Investors shrugged off concerns about escalating geopolitical tensions and poured $79.9bn into international mutual funds and exchange-traded funds through the Lipper fund-flows week ended April 11, 2018.

Investors were net redeemers of domestic equity funds, withdrawing $24.9bn this year as of April 11.

Net flows into emerging markets funds (+$21.7bn) accounted for almost one third of those new international fund purchases, while the diversified international fund classifications took in $52.5bn this year as of April 11.  Lipper’s international multi-cap core funds, a go-anywhere classification, took in $35.4bn of those net inflows.

Equity ETFs overall witnessed net inflows for the first flows week in four, taking in a little less than $6.1bn.

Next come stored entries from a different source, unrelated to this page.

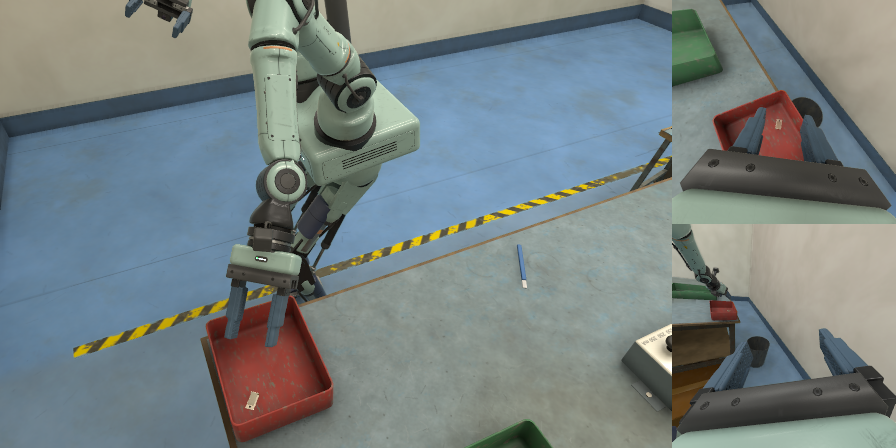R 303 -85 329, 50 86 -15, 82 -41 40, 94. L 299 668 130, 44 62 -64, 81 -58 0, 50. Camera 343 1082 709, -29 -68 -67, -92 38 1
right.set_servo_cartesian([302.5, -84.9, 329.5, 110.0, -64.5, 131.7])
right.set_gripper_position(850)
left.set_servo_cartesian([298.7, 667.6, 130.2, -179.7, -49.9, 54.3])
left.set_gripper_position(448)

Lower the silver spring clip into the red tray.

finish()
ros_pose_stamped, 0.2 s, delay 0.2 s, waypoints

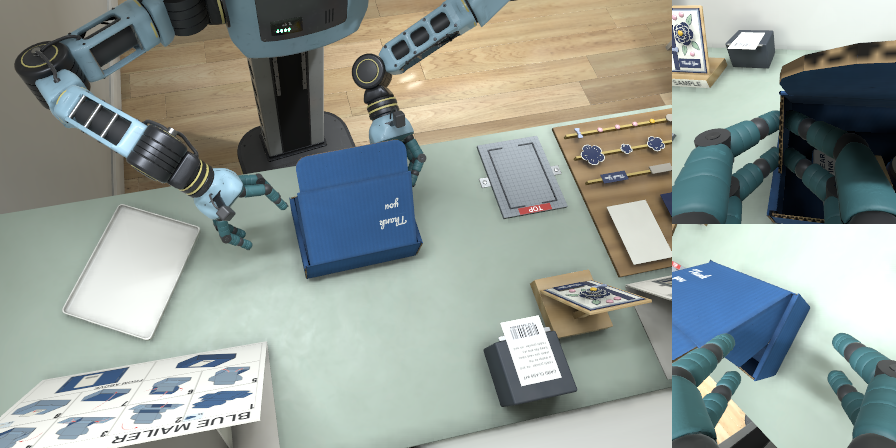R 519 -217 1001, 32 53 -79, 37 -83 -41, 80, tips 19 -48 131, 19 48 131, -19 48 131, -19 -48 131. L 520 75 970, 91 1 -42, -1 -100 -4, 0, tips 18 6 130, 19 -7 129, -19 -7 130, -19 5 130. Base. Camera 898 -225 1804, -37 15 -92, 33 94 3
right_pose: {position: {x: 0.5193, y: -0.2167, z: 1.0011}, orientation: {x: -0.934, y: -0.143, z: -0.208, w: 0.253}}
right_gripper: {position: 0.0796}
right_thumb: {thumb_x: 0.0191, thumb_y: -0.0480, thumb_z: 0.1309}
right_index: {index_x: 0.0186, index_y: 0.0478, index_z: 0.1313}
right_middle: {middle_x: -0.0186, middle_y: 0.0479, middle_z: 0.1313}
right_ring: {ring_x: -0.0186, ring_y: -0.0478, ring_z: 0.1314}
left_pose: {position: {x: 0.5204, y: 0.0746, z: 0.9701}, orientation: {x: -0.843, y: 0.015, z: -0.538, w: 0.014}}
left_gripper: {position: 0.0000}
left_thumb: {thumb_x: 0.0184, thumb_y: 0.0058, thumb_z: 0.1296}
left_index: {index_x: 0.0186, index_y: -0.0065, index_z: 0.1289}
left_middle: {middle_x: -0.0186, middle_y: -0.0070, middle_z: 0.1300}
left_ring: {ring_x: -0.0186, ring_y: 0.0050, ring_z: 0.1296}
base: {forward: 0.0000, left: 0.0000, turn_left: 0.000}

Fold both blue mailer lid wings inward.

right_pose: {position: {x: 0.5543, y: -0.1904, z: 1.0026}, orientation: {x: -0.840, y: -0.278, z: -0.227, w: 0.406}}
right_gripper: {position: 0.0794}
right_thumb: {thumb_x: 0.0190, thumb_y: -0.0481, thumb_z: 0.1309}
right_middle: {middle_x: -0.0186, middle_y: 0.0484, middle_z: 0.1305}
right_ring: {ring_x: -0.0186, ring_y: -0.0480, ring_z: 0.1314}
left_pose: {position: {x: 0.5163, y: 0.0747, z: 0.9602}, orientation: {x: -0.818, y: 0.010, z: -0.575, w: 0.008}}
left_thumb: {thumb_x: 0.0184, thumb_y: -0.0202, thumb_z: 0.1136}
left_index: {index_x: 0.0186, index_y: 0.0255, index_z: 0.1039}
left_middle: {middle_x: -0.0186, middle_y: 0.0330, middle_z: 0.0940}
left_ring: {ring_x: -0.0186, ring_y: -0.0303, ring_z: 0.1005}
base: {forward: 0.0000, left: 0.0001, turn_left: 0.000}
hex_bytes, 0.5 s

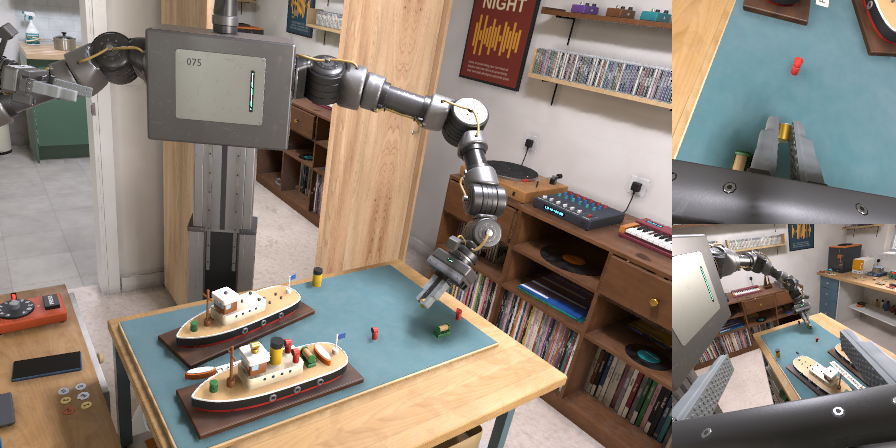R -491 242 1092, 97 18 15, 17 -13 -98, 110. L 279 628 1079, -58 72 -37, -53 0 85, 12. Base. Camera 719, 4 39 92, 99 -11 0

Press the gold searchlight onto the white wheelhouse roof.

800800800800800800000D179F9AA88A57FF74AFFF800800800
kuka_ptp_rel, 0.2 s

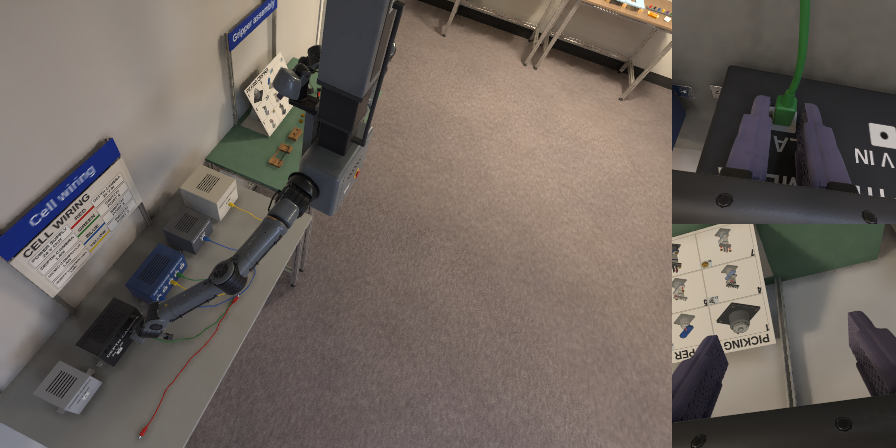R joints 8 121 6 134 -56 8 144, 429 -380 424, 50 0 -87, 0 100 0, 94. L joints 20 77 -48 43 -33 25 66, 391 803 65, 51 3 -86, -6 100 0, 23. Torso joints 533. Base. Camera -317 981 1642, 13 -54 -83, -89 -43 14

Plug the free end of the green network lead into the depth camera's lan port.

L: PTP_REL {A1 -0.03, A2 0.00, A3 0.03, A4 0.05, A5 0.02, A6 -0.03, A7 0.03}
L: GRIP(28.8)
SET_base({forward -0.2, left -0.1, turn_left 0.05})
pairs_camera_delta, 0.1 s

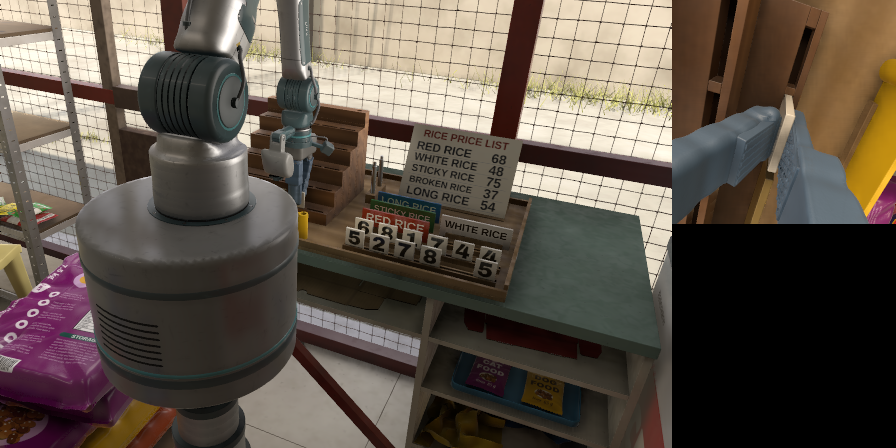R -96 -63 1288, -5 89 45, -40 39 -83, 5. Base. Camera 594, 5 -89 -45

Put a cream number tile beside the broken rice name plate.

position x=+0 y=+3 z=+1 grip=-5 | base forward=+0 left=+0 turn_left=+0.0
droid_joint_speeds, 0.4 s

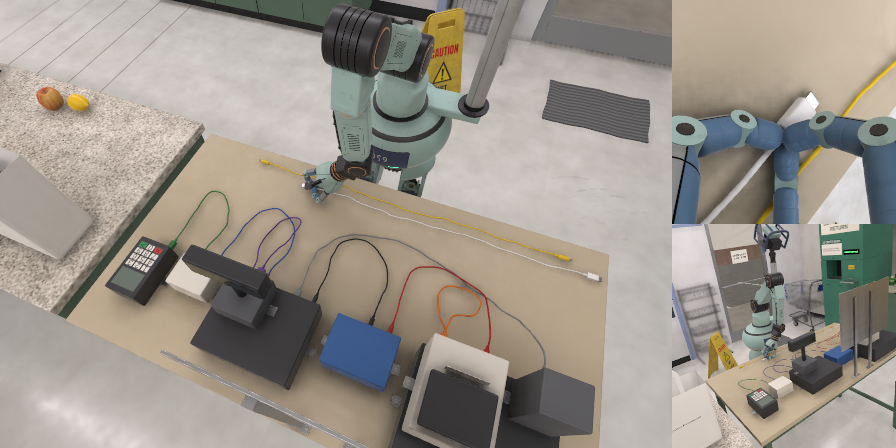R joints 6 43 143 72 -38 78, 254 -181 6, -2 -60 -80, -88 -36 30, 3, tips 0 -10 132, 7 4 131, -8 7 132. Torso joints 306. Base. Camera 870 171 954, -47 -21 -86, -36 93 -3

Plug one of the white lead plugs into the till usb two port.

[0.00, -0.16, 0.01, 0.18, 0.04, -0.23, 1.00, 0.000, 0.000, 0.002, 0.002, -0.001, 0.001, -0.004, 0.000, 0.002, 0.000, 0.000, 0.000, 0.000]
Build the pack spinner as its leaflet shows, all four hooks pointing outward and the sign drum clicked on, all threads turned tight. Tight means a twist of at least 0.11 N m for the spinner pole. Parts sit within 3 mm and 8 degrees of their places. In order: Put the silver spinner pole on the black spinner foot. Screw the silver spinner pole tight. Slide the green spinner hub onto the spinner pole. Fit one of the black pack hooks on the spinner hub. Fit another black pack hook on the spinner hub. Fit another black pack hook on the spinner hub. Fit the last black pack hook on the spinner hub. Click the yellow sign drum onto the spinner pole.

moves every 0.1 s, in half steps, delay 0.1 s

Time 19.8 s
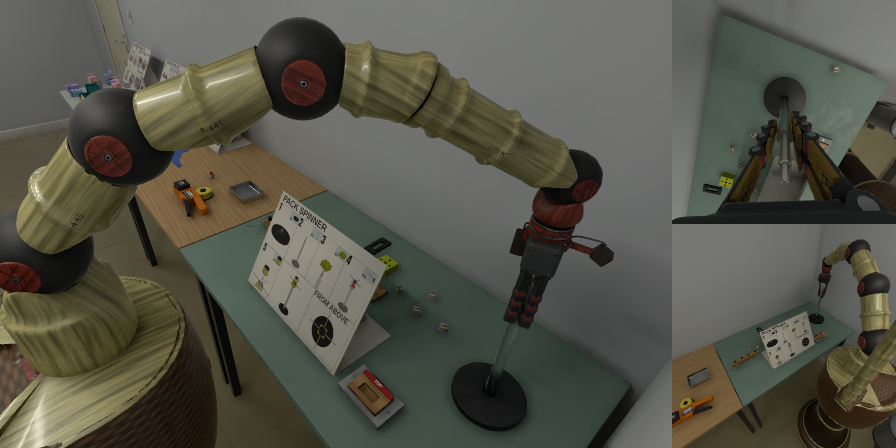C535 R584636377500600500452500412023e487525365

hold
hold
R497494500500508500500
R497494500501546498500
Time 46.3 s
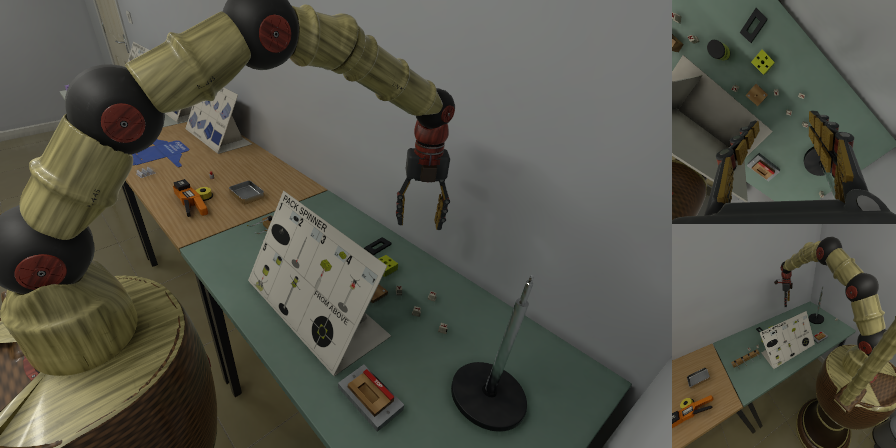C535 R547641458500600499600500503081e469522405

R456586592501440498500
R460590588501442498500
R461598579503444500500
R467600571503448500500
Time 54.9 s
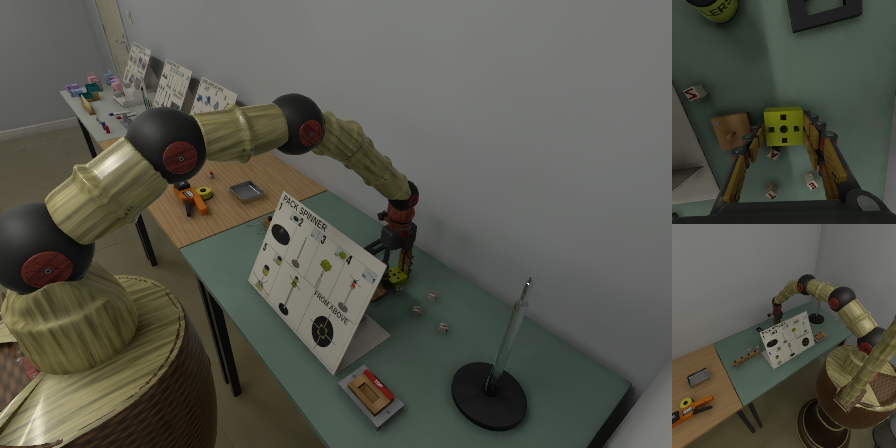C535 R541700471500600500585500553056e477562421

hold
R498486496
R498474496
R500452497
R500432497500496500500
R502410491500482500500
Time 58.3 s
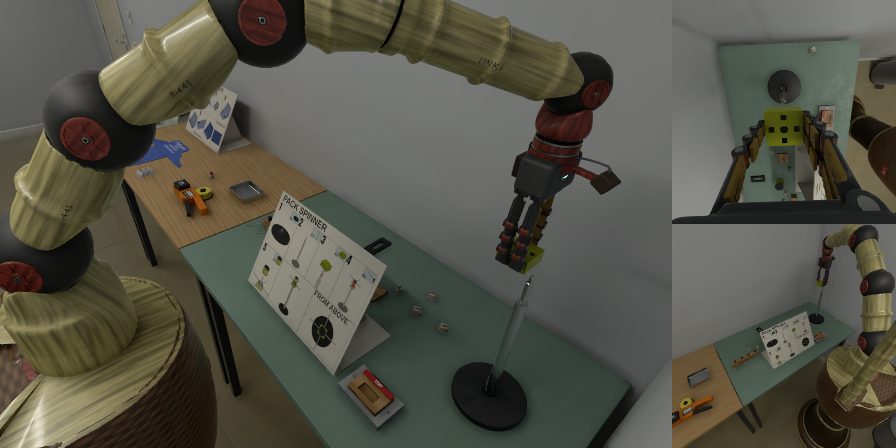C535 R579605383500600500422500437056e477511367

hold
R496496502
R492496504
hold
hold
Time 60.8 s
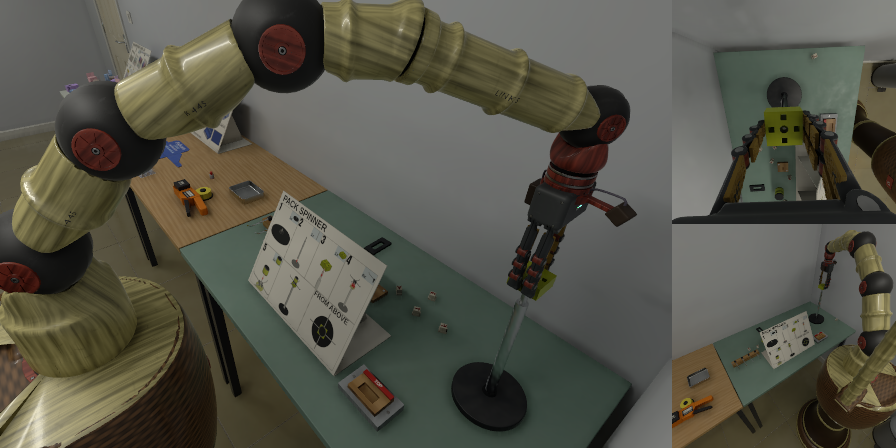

The flows went to domestic equity ETFs (+$5.7bn), for the first week in four, and nondomestic equity ETFs (+369m), for the second week in a row.

In contrast, for the third week in a row, mutual funds (ex-ETF) investors were net sellers of equity funds, redeeming $346m. Domestic equity funds, handing back a little less than $1.6bn, witnessed their seventh consecutive weekly net outflows while posting a 0.27% return on average for the flows week. Meanwhile, their nondomestic equity fund counterparts, posting a 1.10% gain on average, witnessed their fourth consecutive week of net inflows (+$1.2bn).

This year, the trend is very clear: mutual fund investors are embracing nondomestic funds (injecting $47.4bn), while rejecting domestic equity funds (redeeming $28bn).

Meanwhile, ETF investors plowed $32.5bn net into nondomestic equity ETFs, and domestic equity ETFs attracted $3.1bn net.

While the trend is not as lopsided on the ETF side of the business, it appears that ETF investors still favor foreign equity investments over domestic.